Depois do lanchinho da tarde, os jovens se reuniram em uma sala ampla do castelo do ruivo, com muitas almofadas espalhadas pelo chão e um tapete espesso e luxuoso, enquanto os outros foram para a biblioteca do dragão a fim de conversarem sobre assuntos que, segundo eles, não era de interesse nem importância para os forasteiros. Logo que foram deixados a sós os jovens começaram a falar ao mesmo tempo, coisas como “isso é uma insanidade”, “não acredito”, e “viu o tamanho daquela espada?”. Levou algum tempo até que pusessem a cabeça no lugar e falassem de maneira ordenada.

– “Sinceridade, isso é loucura. Meus sonhos estão se realizando, cara! Ser escolhido para seguir o paladino, nossa, não tenho palavras para explicar o que senti naquela hora. Falando sério, tenho até um pouco de medo de uma hora acordar e descobrir que nada disso aconteceu”.

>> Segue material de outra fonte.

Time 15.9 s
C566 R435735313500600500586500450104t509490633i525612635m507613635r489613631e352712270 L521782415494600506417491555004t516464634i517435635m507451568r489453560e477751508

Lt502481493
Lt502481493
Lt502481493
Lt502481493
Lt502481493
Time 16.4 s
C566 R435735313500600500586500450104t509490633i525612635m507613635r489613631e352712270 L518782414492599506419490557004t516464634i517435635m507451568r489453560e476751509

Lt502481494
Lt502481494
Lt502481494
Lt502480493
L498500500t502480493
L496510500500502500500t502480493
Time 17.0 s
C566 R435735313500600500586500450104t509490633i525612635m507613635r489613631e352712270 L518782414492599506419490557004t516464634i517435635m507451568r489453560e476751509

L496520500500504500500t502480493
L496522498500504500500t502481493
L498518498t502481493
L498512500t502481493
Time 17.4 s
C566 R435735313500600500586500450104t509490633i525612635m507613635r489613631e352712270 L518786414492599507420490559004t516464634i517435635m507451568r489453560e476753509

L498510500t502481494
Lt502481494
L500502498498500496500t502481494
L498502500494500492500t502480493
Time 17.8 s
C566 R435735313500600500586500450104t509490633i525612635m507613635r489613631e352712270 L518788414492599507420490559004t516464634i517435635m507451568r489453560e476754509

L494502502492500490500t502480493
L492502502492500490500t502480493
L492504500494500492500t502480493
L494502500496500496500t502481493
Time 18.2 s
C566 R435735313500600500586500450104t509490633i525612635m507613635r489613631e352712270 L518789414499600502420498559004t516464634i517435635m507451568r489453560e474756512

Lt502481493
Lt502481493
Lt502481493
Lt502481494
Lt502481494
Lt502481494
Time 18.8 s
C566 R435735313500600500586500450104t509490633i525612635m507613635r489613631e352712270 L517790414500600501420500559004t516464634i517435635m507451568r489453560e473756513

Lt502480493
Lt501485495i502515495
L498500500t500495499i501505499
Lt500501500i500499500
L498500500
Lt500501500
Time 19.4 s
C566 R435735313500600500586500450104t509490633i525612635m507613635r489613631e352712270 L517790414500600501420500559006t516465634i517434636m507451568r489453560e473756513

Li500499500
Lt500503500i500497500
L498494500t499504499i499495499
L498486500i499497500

– “Não sei não, Guilherme. Isso está ficando cada vez mais estranho, e o que é pior, perigoso! Tem noção do que pode acontecer com a gente? Aquela galera ali não está nem aí pra gente, estão nos usando! Ficam falando de profecia e o diabo a quatro, mas ninguém nos explicou o que vamos ter de fazer efetivamente. Se fosse fácil eles já teriam feito. E tá na cara que eles são poderosos, mesmo que não tenham feito nada. Qual é, gente, pode ser legal viver nesse universo paralelo, mas ninguém merece servir de marionete! E, já pensando no pior: e se a gente morrer aqui?”

– “Credo, Diego! Isola isso, cara… Bem, eu também não consigo me sentir totalmente tranquila com essa situação. Não sabemos como voltar pra casa, o remédio é fazer o que nos pedem e torcer para que nos enviem de volta. Perigoso é, mas eles parecem acreditar na gente, então algum potencial devemos ter, não acham?”, Natália falou essa última frase de maneira hesitante e todos sentiram um peso enorme nos ombros, além de ter a sensação de que o último filete de esperança se esvaía.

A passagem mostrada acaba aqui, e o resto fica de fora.